Ich habe Jesus gesehen.
Also nicht ich, aber ein Kind. Es kommt nach Hause und erzählt voller Spannung seiner Mutter: „Ich habe den Jesus gesehen“. Die Mutter fragt skeptisch nach: „Jesus? Wo denn?“ Schließlich ist das ja eine durchaus ungewöhnliche Nachricht. Denn Ostern hin oder her, fest steht: Jesus ist seit knapp 2.000 Jahren nicht mehr gesichtet worden. Jedenfalls gibt es dazu keine gesicherten Informationen. „Im Schwimmbad, da bin ihm begegnet“, erklärt das Kind. „Ach so“, sagt die Mutter, „Du hast also die Katja im Schwimmbad gesehen.“ Sie ist beruhigt.
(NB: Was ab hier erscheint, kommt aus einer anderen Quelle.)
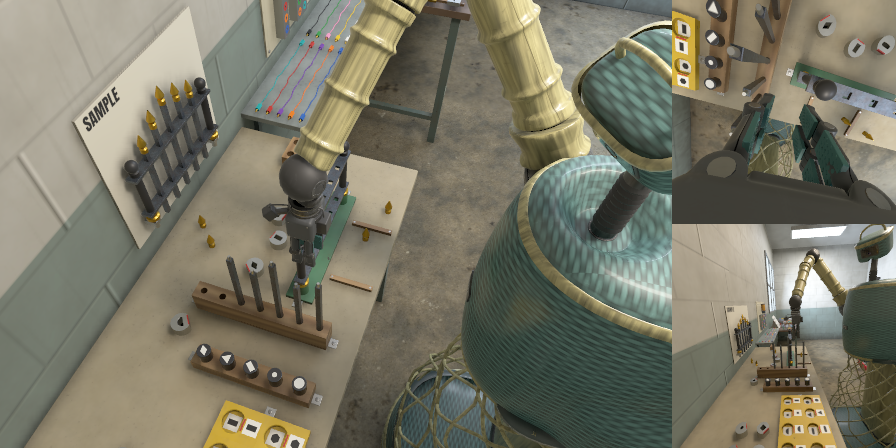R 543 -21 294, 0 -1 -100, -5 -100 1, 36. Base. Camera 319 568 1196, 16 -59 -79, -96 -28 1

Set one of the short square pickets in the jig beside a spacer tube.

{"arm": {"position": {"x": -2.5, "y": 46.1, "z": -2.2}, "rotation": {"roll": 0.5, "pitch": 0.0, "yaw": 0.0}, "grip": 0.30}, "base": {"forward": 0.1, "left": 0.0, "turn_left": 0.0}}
Diese Geschichte erzählt mir eine Kollegin, als wir und uns über Bräuche und Aktivitäten der Kinder zu Ostern unterhalten. Die einen gehen rappeln, andere machen Musik im Gottesdienst oder spielen in einem Stück über die Jesusgeschichte mit. Und das ist die Erklärung für den überraschenden Satz: „Ich habe Jesus gesehen“. Es war „nur“ die Katja, die seit Jahren den Jesus im Anspiel im Gottesdienst gibt.
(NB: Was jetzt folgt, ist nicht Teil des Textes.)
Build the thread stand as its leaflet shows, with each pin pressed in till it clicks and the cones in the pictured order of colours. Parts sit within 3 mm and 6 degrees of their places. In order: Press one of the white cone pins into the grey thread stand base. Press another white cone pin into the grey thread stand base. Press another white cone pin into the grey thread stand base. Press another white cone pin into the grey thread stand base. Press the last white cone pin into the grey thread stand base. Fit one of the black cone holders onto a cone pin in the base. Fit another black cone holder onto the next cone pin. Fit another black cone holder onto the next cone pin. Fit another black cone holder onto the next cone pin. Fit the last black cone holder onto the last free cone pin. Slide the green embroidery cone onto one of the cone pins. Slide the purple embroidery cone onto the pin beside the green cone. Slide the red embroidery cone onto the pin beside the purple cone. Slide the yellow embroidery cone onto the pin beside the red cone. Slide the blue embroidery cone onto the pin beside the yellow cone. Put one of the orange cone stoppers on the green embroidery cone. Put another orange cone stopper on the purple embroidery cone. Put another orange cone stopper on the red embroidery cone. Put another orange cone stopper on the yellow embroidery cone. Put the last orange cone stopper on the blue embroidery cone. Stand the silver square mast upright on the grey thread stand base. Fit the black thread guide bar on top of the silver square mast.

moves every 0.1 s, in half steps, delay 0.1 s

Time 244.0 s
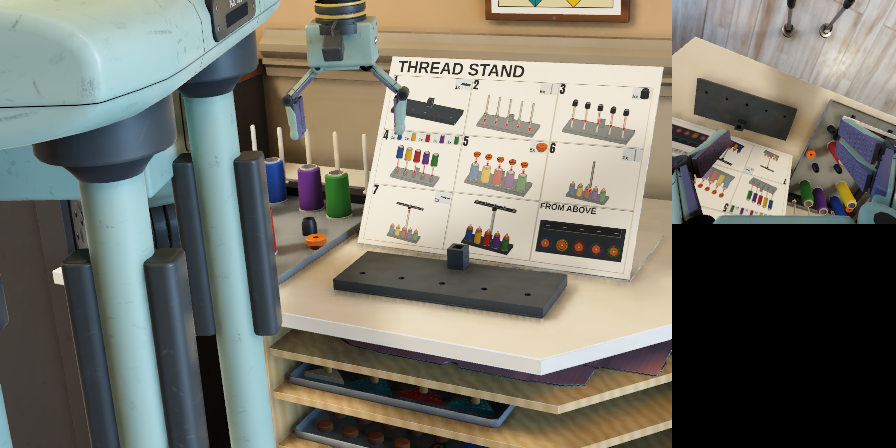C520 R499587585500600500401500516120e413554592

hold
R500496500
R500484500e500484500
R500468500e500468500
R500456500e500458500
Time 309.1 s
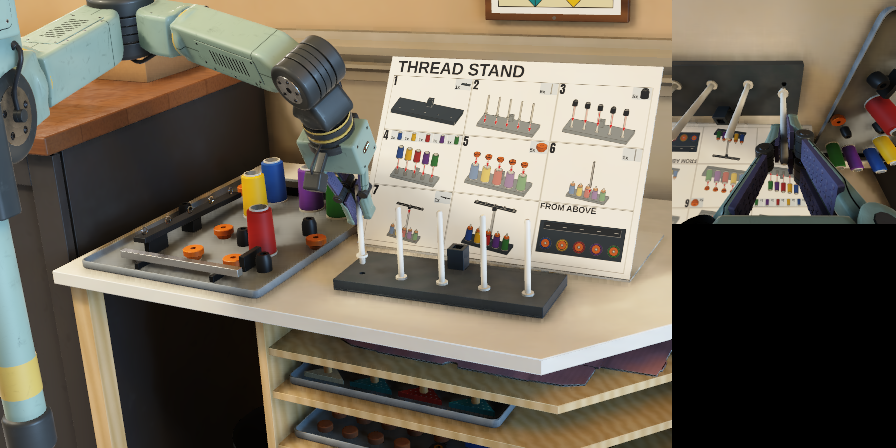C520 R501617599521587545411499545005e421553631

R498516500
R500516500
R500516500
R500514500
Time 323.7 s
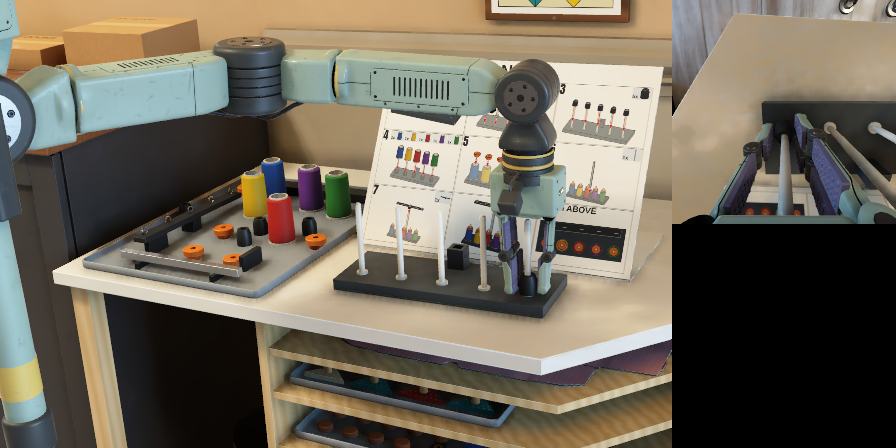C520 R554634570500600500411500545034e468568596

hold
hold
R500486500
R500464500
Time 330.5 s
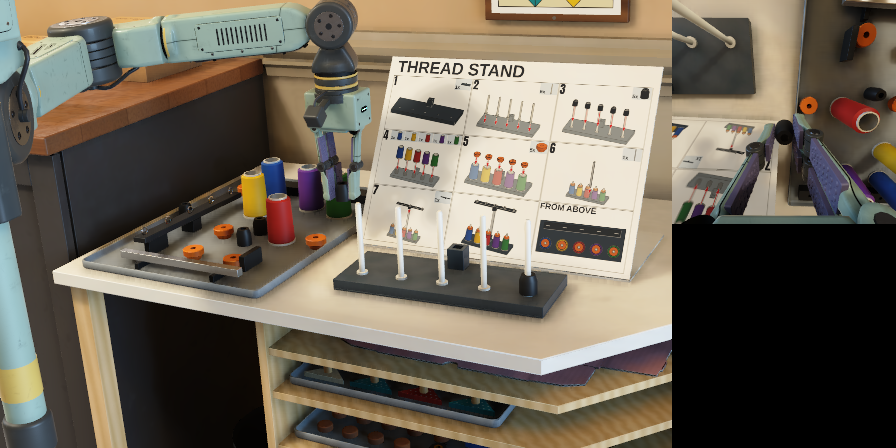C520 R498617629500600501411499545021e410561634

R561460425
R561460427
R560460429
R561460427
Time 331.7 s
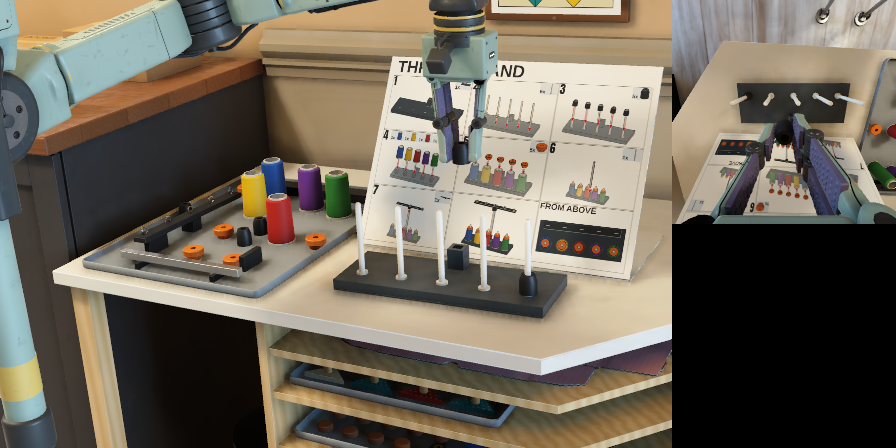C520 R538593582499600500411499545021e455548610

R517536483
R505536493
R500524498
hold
Ostern ist das Fest der Auferstehung Jesu. Die biblischen Geschichten berichten, dass Jesus drei Tage nach seinem Tod nicht mehr im Grab liegt. Er habe den Tod überwunden, erzählen sie auf ganz unterschiedliche Weise. Was es genau mit der Auferstehung auf sich hat, das hat schon die Jüngerinnen und Jünger bewegt. „Ich habe den Herrn gesehen“, sagt Maria von Magdala den anderen Jüngern im Johannesevangelium. Sie hat das Grab leer vorgefunden und ist dem auferstandenen Jesus begegnet. Dennoch hielten ihn die einen für ein Gespenst, die anderen zweifelten.
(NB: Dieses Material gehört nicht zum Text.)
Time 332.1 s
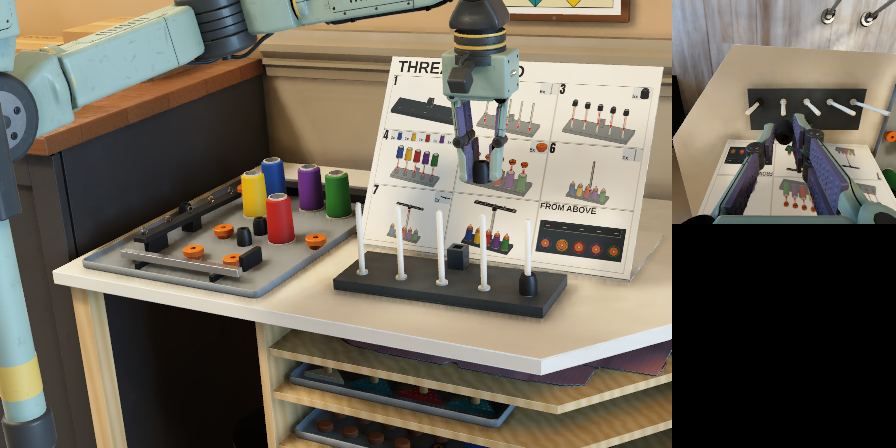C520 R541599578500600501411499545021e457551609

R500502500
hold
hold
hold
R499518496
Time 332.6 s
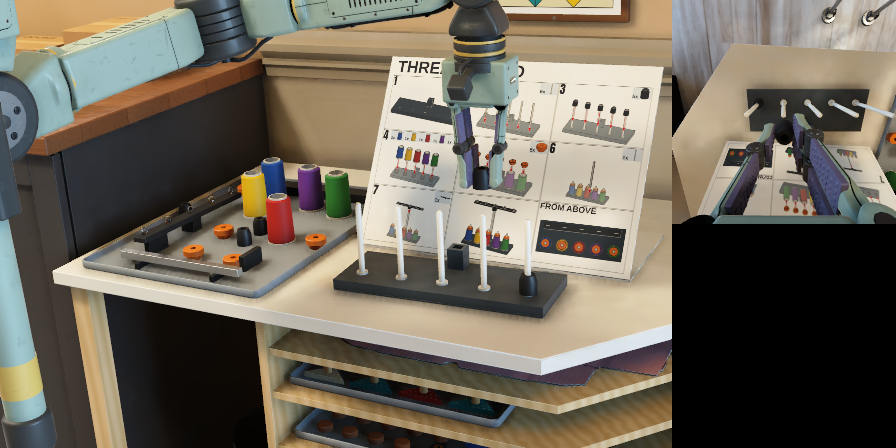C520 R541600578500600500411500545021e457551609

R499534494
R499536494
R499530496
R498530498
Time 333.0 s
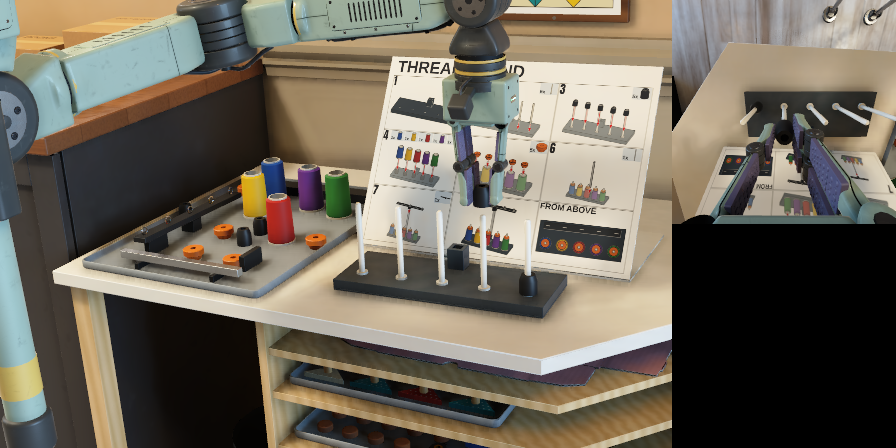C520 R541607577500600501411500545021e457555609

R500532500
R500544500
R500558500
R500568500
Kein Wunder. Auferstehung ist naturwissenschaftlich nicht zu beweisen. Glaubensgeschichten wollen erzählt werden. Ihr Wahrheitsgehalt vollzieht sich im Weitergeben, Aktualisieren und Deuten. Angereichert mit der Hoffnung, dass Leben und Liebe stärker sind als Tod und Hass. Wo das geschieht, da kann man Jesus bis heute erfahren, also auf eine bestimmte Weise „sehen“. Wenn Menschen eine unbändige Lebenslust haben, trotz mancher Rückschläge. Oder wenn ich einen Blick in die wunderbar neu aufsprießende Natur werfe. Die lässt mich die Welt mit hoffnungsvollen Augen sehen.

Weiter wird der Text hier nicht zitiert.